The increasing tendency of the media and the medical profession to blame the white-tailed spider for necrotising arachnidism is unfortunate, as it establishes a common belief that the cause is known when in truth it is not. In Brazil, wolf spiders were long blamed for necrotising arachnidism until a detailed study showed that recluse spiders were the culprits.13 A concerted effort to determine which species of spiders (or perhaps some other organism) can cause necrotising arachnidism should become a prime focus for research in this field. Once a cause is known, specific treatments can be more reliably investigated and preventive measures devised.

Julian White
Clinical Toxinologist
Women's and Children's Hospital, Adelaide, SA

  1. Pincus GL, Winkel KD, Hawdon GM, Sutherland SK. Acute and recurrent skin ulceration after spider bite. Med J Aust 1999; 171: 99-102.
  2. White J, Cardoso JL, Fan HW. Clinical toxicology of spider bites. In: Meier J, White J, editors. Handbook of clinical toxicology of animal venoms and poisons. Boca Raton: CRC Press, 1995: 259-329.
  3. Southcott RV. Spiders of the genus Loxosceles in Australia.
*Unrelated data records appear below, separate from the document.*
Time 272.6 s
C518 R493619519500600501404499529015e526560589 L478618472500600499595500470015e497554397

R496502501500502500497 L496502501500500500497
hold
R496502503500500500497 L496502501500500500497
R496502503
Med J Aust 1976; 1: 406-408.
  4. Sutherland SK. Spider bites in Australia; there are still some mysteries [editorial]. Med J Aust 1983; 2: 597.
  5. Spring W. A probable case of necrotizing arachnidism. Med J Aust 1987; 147: 605-607.
  6. Sutherland SK. Watch out, Miss Muffet! [editorial]. Med J Aust 1987; 147: 531.
  7. New South Wales Poisons Information Centre. 1998 Annual Report. Sydney: New Children's Hospital, 1999.
  8. White J, Hirst D, Hender E. 36 cases of bites by spiders, including the white-tailed spider, Lampona cylindrata. Med J Aust 1989; 150: 401-403.
  9. Atkinson RK, Wright LG. Studies of the necrotic actions of the venoms of several Australian spiders. Comp Biochem Physiol 1991; 98: 441-444.
  10. Grey M. A significant illness that was produced by the white-tailed spider, Lampona cylindrata [letter]. Med J Aust 1989; 151: 114-116.
  11. Skinner MW, Butler CS. Necrotising arachnidism treated with hyperbaric oxygen. Med J Aust 1995; 162: 372-373.
  12. Chan SW. Recurrent necrotising arachnidism. Med J Aust 1998; 169: 642-643.
  13. Ribeiro LA, Jorge MT, Piesco RV, Nishioka S deA. Wolf spider bites in Sao Paulo, Brazil; a clinical and epidemiological study of 515 cases. Toxicon 1990; 28: 715-717.